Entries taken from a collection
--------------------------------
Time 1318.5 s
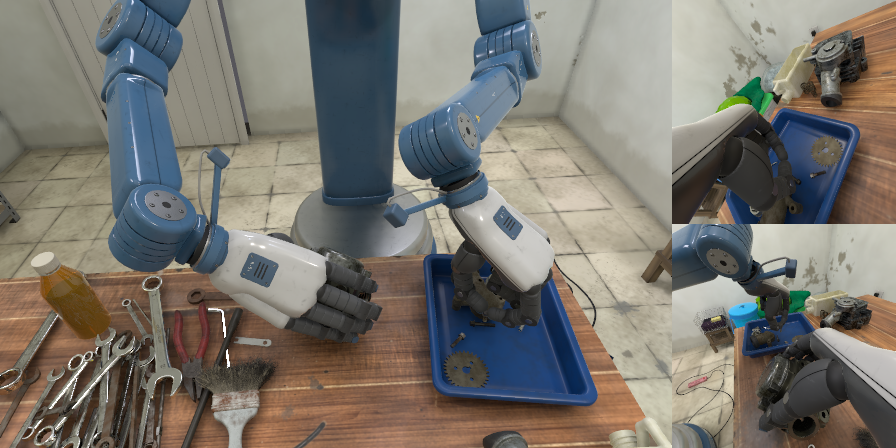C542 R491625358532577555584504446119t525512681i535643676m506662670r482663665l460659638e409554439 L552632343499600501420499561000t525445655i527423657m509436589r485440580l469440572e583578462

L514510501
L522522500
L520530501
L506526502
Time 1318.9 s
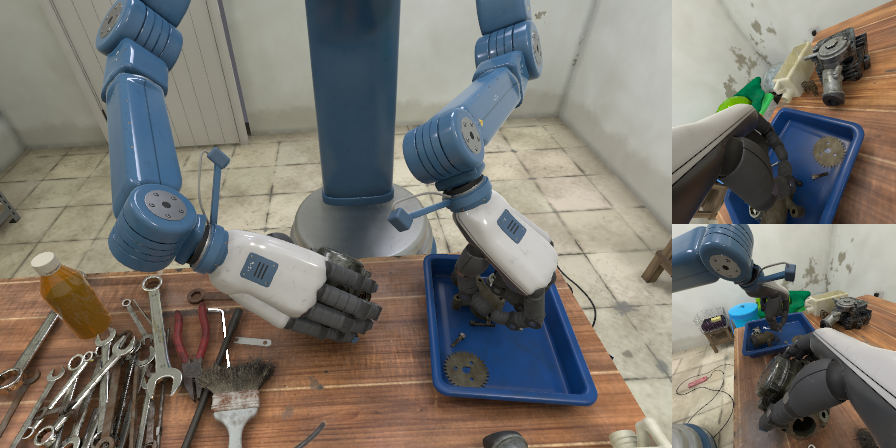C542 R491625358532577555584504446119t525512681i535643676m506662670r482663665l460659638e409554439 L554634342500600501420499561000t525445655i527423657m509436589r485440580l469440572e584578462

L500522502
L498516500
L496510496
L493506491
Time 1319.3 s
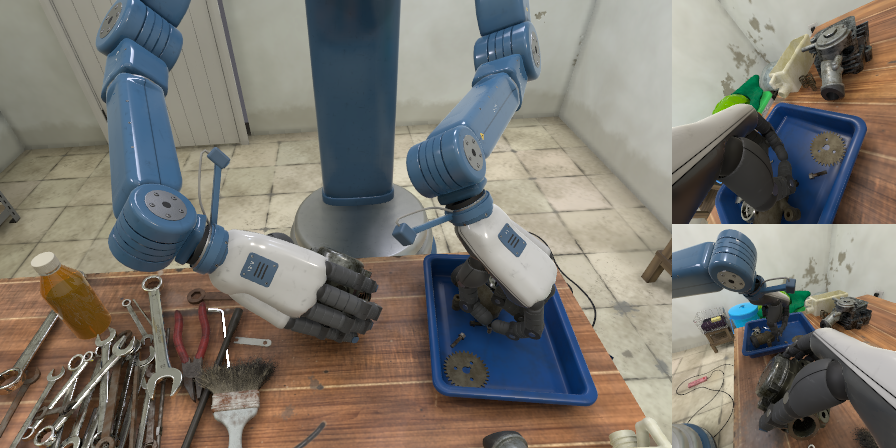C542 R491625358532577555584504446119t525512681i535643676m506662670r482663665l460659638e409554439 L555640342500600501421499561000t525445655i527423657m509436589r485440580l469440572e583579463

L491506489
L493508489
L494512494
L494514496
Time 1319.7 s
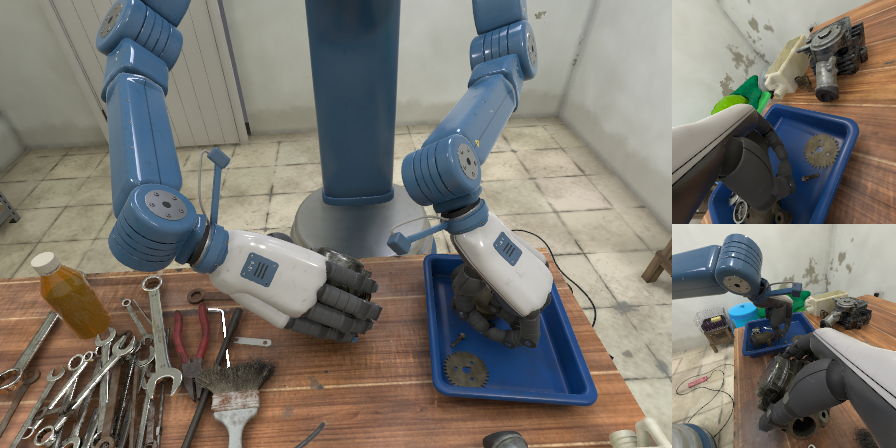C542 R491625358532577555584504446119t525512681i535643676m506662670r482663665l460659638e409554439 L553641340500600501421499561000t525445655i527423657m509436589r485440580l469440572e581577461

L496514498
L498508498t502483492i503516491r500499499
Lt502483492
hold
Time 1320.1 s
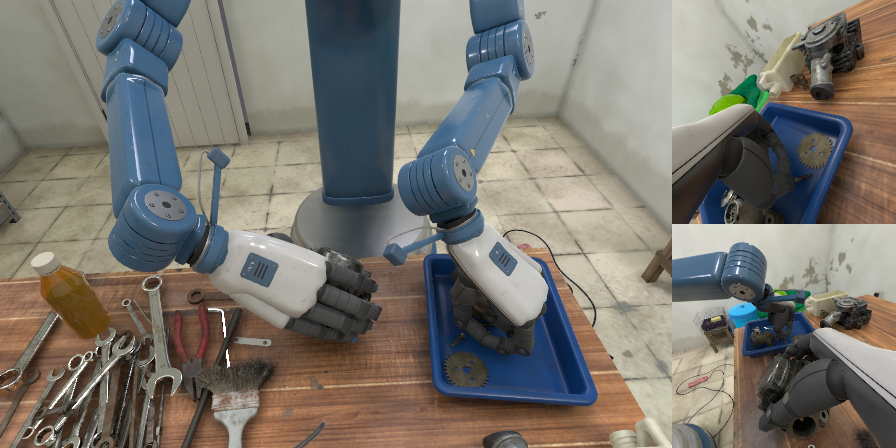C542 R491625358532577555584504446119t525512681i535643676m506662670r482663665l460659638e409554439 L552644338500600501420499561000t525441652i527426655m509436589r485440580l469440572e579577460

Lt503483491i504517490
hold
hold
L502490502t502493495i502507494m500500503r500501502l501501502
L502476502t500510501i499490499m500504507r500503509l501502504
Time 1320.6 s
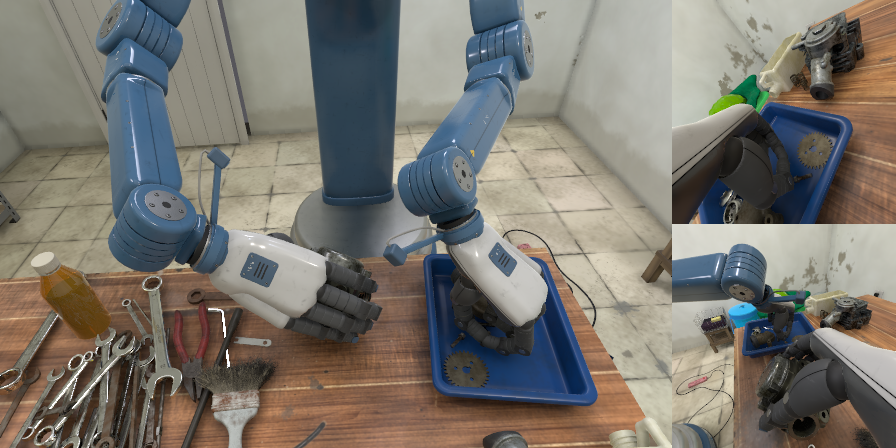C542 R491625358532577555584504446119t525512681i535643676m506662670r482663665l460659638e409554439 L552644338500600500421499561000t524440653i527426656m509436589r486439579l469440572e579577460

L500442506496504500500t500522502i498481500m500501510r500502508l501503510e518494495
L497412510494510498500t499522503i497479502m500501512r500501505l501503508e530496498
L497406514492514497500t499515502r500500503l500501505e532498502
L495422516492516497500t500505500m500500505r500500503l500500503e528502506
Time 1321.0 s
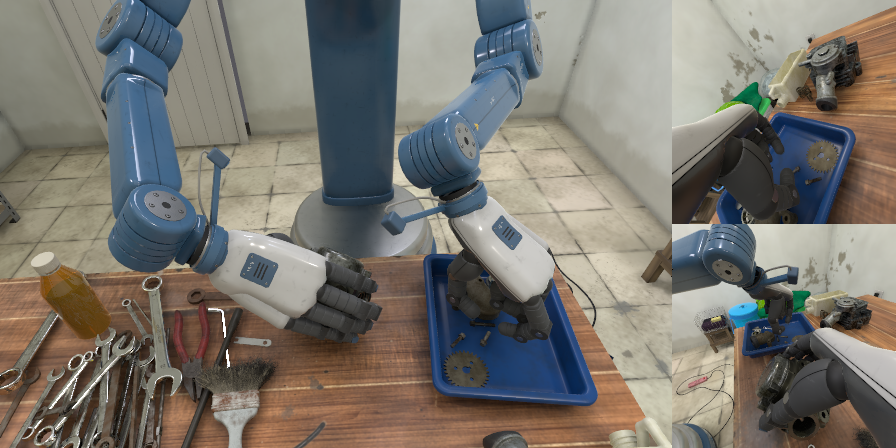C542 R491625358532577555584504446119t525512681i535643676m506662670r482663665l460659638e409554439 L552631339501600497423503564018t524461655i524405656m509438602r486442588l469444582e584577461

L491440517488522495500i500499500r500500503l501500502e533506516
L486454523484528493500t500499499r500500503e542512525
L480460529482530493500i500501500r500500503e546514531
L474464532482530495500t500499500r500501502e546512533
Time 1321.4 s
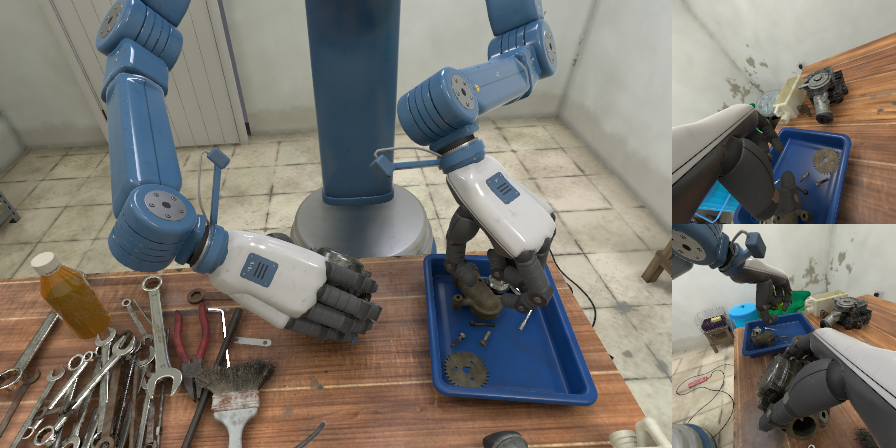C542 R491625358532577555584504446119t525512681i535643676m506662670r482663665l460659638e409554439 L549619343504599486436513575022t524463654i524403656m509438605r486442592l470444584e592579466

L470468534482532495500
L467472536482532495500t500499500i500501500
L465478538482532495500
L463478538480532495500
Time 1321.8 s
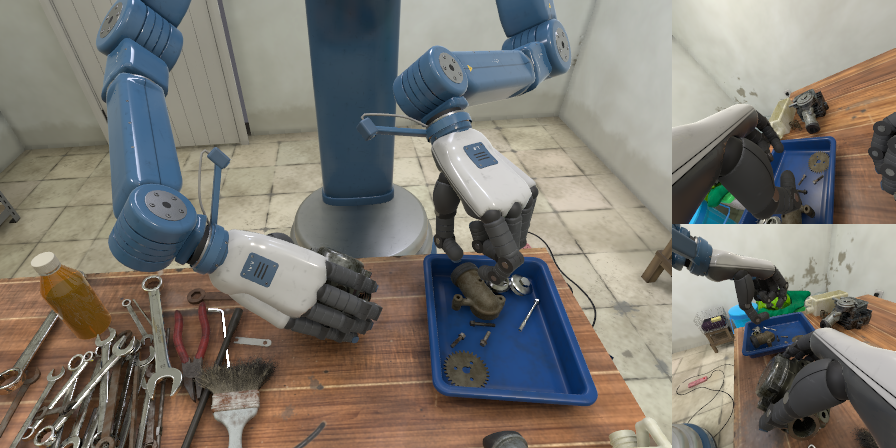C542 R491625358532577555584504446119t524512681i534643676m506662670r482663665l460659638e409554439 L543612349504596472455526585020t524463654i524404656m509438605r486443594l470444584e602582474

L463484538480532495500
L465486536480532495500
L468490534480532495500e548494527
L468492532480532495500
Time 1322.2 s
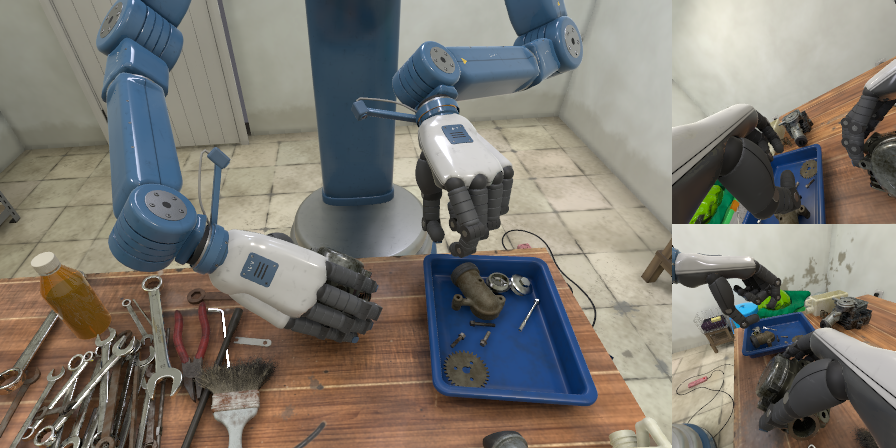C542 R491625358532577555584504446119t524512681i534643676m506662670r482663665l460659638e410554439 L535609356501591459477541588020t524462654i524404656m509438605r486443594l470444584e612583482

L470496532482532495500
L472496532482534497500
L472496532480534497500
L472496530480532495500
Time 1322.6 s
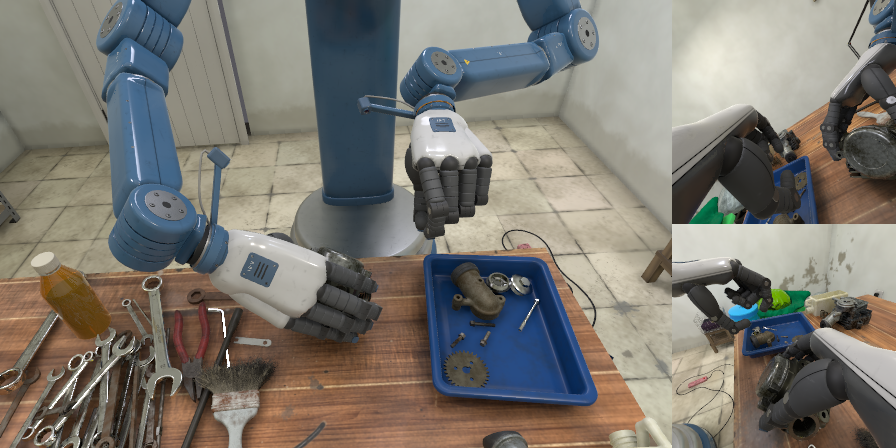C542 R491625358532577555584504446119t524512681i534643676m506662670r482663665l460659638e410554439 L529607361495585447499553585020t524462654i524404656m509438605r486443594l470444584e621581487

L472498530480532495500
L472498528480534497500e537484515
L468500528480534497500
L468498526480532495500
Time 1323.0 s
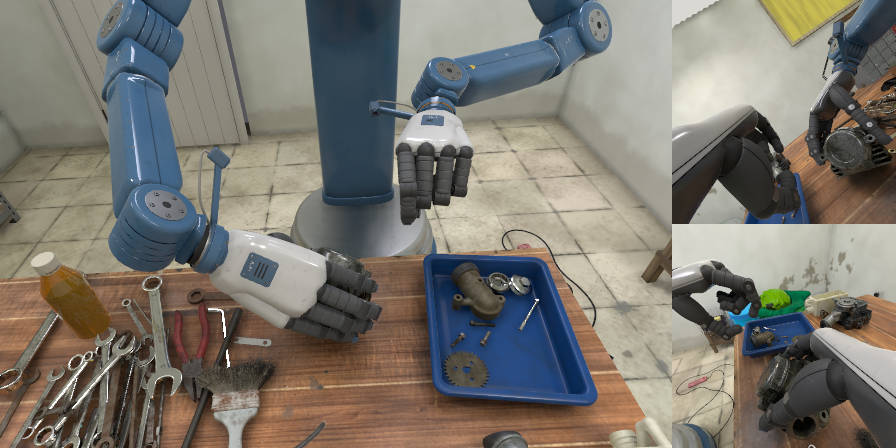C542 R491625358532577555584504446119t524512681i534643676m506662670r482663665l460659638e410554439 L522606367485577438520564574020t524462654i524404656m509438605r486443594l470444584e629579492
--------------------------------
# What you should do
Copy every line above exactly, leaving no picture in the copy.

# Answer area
Time 1318.5 s
C542 R491625358532577555584504446119t525512681i535643676m506662670r482663665l460659638e409554439 L552632343499600501420499561000t525445655i527423657m509436589r485440580l469440572e583578462

L514510501
L522522500
L520530501
L506526502
Time 1318.9 s
C542 R491625358532577555584504446119t525512681i535643676m506662670r482663665l460659638e409554439 L554634342500600501420499561000t525445655i527423657m509436589r485440580l469440572e584578462

L500522502
L498516500
L496510496
L493506491
Time 1319.3 s
C542 R491625358532577555584504446119t525512681i535643676m506662670r482663665l460659638e409554439 L555640342500600501421499561000t525445655i527423657m509436589r485440580l469440572e583579463

L491506489
L493508489
L494512494
L494514496
Time 1319.7 s
C542 R491625358532577555584504446119t525512681i535643676m506662670r482663665l460659638e409554439 L553641340500600501421499561000t525445655i527423657m509436589r485440580l469440572e581577461

L496514498
L498508498t502483492i503516491r500499499
Lt502483492
hold
Time 1320.1 s
C542 R491625358532577555584504446119t525512681i535643676m506662670r482663665l460659638e409554439 L552644338500600501420499561000t525441652i527426655m509436589r485440580l469440572e579577460

Lt503483491i504517490
hold
hold
L502490502t502493495i502507494m500500503r500501502l501501502
L502476502t500510501i499490499m500504507r500503509l501502504
Time 1320.6 s
C542 R491625358532577555584504446119t525512681i535643676m506662670r482663665l460659638e409554439 L552644338500600500421499561000t524440653i527426656m509436589r486439579l469440572e579577460

L500442506496504500500t500522502i498481500m500501510r500502508l501503510e518494495
L497412510494510498500t499522503i497479502m500501512r500501505l501503508e530496498
L497406514492514497500t499515502r500500503l500501505e532498502
L495422516492516497500t500505500m500500505r500500503l500500503e528502506
Time 1321.0 s
C542 R491625358532577555584504446119t525512681i535643676m506662670r482663665l460659638e409554439 L552631339501600497423503564018t524461655i524405656m509438602r486442588l469444582e584577461

L491440517488522495500i500499500r500500503l501500502e533506516
L486454523484528493500t500499499r500500503e542512525
L480460529482530493500i500501500r500500503e546514531
L474464532482530495500t500499500r500501502e546512533
Time 1321.4 s
C542 R491625358532577555584504446119t525512681i535643676m506662670r482663665l460659638e409554439 L549619343504599486436513575022t524463654i524403656m509438605r486442592l470444584e592579466

L470468534482532495500
L467472536482532495500t500499500i500501500
L465478538482532495500
L463478538480532495500
Time 1321.8 s
C542 R491625358532577555584504446119t524512681i534643676m506662670r482663665l460659638e409554439 L543612349504596472455526585020t524463654i524404656m509438605r486443594l470444584e602582474

L463484538480532495500
L465486536480532495500
L468490534480532495500e548494527
L468492532480532495500
Time 1322.2 s
C542 R491625358532577555584504446119t524512681i534643676m506662670r482663665l460659638e410554439 L535609356501591459477541588020t524462654i524404656m509438605r486443594l470444584e612583482

L470496532482532495500
L472496532482534497500
L472496532480534497500
L472496530480532495500
Time 1322.6 s
C542 R491625358532577555584504446119t524512681i534643676m506662670r482663665l460659638e410554439 L529607361495585447499553585020t524462654i524404656m509438605r486443594l470444584e621581487

L472498530480532495500
L472498528480534497500e537484515
L468500528480534497500
L468498526480532495500
Time 1323.0 s
C542 R491625358532577555584504446119t524512681i534643676m506662670r482663665l460659638e410554439 L522606367485577438520564574020t524462654i524404656m509438605r486443594l470444584e629579492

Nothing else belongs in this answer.